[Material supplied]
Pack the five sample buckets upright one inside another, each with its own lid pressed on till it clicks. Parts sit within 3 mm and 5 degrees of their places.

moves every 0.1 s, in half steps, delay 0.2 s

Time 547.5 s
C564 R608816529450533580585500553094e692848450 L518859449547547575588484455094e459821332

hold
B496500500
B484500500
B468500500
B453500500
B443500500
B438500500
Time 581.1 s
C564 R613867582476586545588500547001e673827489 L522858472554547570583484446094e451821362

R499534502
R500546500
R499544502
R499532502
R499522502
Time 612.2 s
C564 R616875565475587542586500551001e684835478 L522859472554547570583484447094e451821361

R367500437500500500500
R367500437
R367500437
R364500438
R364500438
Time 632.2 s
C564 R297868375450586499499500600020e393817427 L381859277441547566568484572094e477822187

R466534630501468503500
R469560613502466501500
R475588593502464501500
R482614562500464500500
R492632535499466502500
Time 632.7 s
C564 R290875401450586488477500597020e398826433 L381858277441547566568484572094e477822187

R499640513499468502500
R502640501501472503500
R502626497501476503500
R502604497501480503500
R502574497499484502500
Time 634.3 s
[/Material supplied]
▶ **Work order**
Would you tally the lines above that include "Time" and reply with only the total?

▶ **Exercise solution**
6